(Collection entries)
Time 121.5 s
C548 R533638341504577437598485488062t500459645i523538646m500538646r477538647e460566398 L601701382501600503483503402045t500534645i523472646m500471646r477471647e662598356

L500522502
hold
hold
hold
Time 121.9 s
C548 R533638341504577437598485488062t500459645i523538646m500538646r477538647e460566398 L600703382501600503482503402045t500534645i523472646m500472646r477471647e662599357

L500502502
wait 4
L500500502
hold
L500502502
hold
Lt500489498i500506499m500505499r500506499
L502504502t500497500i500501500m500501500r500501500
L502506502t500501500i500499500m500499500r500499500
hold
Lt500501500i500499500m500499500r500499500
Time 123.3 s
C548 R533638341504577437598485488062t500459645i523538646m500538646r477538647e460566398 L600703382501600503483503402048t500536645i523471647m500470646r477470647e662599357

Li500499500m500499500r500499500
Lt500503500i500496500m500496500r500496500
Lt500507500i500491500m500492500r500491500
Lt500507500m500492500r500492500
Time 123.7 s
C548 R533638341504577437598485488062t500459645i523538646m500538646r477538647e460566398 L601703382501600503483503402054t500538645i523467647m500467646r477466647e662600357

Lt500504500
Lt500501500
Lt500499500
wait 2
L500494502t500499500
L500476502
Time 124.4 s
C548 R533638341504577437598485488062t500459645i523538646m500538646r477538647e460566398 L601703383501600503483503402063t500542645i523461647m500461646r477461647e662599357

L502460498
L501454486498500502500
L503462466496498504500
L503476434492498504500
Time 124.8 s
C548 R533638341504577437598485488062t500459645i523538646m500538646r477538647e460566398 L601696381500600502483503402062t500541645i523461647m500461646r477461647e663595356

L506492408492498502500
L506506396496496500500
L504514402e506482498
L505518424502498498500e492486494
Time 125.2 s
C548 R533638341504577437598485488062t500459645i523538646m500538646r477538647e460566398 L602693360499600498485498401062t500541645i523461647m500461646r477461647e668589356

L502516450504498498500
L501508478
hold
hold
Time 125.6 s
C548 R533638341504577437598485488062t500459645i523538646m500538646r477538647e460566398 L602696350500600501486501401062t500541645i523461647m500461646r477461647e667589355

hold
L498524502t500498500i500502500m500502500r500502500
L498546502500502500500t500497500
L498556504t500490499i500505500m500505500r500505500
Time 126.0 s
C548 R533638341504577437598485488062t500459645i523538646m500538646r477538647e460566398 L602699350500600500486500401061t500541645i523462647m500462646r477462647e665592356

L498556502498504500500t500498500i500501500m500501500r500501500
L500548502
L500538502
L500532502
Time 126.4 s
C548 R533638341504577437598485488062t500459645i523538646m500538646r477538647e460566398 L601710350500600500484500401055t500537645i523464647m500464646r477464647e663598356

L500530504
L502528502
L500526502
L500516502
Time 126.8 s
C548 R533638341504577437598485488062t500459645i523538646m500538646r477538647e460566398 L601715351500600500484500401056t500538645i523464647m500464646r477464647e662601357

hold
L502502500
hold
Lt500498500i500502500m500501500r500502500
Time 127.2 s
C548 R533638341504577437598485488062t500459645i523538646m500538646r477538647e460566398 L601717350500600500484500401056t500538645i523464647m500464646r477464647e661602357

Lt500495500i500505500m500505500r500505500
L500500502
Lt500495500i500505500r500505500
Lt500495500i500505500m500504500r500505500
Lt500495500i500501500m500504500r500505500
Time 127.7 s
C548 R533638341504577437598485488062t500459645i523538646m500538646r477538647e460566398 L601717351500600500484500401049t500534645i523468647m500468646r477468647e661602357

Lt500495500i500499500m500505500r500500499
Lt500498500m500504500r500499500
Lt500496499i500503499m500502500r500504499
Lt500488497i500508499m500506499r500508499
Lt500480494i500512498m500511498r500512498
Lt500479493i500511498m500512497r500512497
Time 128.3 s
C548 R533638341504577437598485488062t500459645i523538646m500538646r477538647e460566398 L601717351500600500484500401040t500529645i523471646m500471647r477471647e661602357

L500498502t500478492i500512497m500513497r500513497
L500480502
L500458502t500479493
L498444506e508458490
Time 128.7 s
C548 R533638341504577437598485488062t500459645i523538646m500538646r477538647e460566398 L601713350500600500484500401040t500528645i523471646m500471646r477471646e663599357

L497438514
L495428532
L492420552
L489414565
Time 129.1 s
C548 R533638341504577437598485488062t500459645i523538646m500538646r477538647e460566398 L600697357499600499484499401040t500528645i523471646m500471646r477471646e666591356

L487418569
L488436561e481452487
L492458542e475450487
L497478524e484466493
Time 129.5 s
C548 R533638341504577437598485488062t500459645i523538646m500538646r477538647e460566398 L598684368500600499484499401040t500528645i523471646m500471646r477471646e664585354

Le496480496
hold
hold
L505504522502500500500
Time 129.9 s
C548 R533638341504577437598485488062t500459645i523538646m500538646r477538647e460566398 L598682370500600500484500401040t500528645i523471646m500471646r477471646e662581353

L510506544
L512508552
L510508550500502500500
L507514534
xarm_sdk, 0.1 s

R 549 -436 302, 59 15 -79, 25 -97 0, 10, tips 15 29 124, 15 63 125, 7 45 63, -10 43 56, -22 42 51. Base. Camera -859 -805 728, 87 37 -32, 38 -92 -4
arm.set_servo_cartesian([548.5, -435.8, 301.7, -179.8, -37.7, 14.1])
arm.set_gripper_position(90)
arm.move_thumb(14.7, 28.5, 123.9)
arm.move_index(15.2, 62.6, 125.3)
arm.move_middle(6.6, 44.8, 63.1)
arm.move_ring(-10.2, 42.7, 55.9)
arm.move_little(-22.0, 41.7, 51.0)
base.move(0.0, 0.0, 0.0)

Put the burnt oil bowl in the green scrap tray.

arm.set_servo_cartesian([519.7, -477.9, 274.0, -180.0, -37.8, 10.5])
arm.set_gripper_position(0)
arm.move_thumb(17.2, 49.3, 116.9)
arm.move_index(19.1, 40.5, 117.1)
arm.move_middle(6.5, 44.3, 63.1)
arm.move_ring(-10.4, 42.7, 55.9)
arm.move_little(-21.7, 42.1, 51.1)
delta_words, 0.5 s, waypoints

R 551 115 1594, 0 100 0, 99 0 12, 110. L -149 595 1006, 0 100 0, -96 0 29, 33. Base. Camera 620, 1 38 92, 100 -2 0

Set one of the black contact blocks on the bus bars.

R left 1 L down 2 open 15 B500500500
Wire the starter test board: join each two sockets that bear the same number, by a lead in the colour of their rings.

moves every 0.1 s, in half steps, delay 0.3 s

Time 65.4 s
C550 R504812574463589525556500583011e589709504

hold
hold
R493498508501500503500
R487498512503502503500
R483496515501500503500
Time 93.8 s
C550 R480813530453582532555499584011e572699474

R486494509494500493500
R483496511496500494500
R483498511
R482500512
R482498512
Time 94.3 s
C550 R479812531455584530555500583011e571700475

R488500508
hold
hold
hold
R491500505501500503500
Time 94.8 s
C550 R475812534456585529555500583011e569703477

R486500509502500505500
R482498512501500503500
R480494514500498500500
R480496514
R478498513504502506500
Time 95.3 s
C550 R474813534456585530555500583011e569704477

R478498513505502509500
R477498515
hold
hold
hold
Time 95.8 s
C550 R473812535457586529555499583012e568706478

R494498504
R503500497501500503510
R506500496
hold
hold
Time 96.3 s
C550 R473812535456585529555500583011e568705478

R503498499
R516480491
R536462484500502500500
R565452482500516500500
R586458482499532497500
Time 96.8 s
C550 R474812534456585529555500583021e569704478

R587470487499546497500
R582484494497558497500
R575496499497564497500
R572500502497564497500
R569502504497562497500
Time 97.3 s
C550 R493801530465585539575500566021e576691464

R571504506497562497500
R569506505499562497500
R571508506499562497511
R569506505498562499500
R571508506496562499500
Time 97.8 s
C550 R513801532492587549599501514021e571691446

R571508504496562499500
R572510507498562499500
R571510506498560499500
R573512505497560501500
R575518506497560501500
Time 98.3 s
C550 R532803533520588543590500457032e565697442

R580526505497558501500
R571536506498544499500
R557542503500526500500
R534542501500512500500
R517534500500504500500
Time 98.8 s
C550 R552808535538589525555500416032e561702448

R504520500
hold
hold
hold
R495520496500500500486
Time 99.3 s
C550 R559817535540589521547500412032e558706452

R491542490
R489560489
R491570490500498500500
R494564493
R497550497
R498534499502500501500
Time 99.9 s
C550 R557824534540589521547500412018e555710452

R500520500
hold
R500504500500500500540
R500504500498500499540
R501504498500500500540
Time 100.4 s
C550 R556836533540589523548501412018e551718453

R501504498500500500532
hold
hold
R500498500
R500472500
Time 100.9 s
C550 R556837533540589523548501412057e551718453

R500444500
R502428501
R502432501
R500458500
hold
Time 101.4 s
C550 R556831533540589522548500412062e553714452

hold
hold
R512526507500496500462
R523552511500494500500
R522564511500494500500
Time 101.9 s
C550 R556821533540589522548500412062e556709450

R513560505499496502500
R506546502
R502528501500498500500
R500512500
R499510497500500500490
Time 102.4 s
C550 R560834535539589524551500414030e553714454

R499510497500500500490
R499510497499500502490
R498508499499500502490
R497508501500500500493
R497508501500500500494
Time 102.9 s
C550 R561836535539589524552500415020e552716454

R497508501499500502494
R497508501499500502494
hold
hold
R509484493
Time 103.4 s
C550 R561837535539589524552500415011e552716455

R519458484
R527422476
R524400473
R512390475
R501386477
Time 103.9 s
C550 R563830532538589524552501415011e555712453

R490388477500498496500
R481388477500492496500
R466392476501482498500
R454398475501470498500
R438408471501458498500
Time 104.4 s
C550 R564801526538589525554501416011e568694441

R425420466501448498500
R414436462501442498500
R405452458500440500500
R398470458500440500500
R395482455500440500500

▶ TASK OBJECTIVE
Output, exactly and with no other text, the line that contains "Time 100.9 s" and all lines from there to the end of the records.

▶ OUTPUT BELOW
Time 100.9 s
C550 R556837533540589523548501412057e551718453

R500444500
R502428501
R502432501
R500458500
hold
Time 101.4 s
C550 R556831533540589522548500412062e553714452

hold
hold
R512526507500496500462
R523552511500494500500
R522564511500494500500
Time 101.9 s
C550 R556821533540589522548500412062e556709450

R513560505499496502500
R506546502
R502528501500498500500
R500512500
R499510497500500500490
Time 102.4 s
C550 R560834535539589524551500414030e553714454

R499510497500500500490
R499510497499500502490
R498508499499500502490
R497508501500500500493
R497508501500500500494
Time 102.9 s
C550 R561836535539589524552500415020e552716454

R497508501499500502494
R497508501499500502494
hold
hold
R509484493
Time 103.4 s
C550 R561837535539589524552500415011e552716455

R519458484
R527422476
R524400473
R512390475
R501386477
Time 103.9 s
C550 R563830532538589524552501415011e555712453

R490388477500498496500
R481388477500492496500
R466392476501482498500
R454398475501470498500
R438408471501458498500
Time 104.4 s
C550 R564801526538589525554501416011e568694441

R425420466501448498500
R414436462501442498500
R405452458500440500500
R398470458500440500500
R395482455500440500500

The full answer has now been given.